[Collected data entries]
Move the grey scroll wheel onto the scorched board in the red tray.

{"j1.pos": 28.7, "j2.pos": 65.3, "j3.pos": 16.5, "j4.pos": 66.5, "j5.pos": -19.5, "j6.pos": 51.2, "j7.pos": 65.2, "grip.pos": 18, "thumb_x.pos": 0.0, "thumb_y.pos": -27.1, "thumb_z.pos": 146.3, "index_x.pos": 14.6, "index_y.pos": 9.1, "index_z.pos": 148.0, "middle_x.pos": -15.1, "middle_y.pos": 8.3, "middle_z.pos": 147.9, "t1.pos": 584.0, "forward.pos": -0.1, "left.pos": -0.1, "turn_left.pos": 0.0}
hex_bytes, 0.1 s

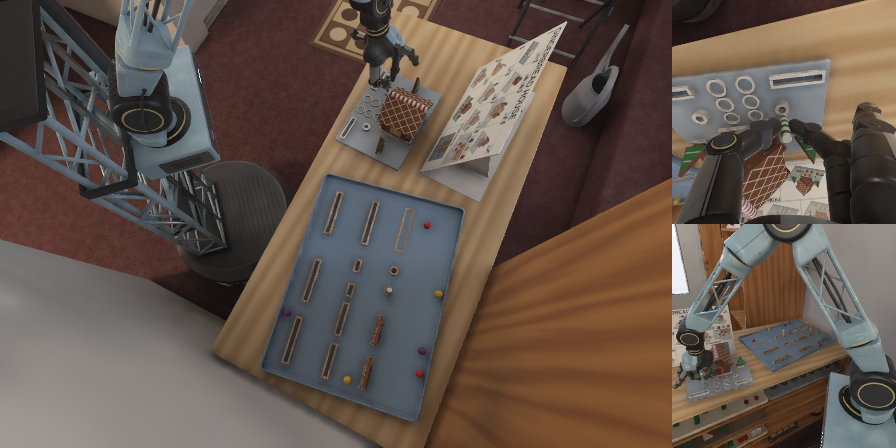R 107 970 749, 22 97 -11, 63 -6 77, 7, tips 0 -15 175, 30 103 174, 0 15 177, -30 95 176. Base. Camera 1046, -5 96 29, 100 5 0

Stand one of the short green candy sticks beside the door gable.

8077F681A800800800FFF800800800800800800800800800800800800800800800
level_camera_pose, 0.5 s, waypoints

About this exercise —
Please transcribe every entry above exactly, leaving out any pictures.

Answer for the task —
Move the grey scroll wheel onto the scorched board in the red tray.

{"j1.pos": 28.7, "j2.pos": 65.3, "j3.pos": 16.5, "j4.pos": 66.5, "j5.pos": -19.5, "j6.pos": 51.2, "j7.pos": 65.2, "grip.pos": 18, "thumb_x.pos": 0.0, "thumb_y.pos": -27.1, "thumb_z.pos": 146.3, "index_x.pos": 14.6, "index_y.pos": 9.1, "index_z.pos": 148.0, "middle_x.pos": -15.1, "middle_y.pos": 8.3, "middle_z.pos": 147.9, "t1.pos": 584.0, "forward.pos": -0.1, "left.pos": -0.1, "turn_left.pos": 0.0}
hex_bytes, 0.1 s

R 107 970 749, 22 97 -11, 63 -6 77, 7, tips 0 -15 175, 30 103 174, 0 15 177, -30 95 176. Base. Camera 1046, -5 96 29, 100 5 0

Stand one of the short green candy sticks beside the door gable.

8077F681A800800800FFF800800800800800800800800800800800800800800800
level_camera_pose, 0.5 s, waypoints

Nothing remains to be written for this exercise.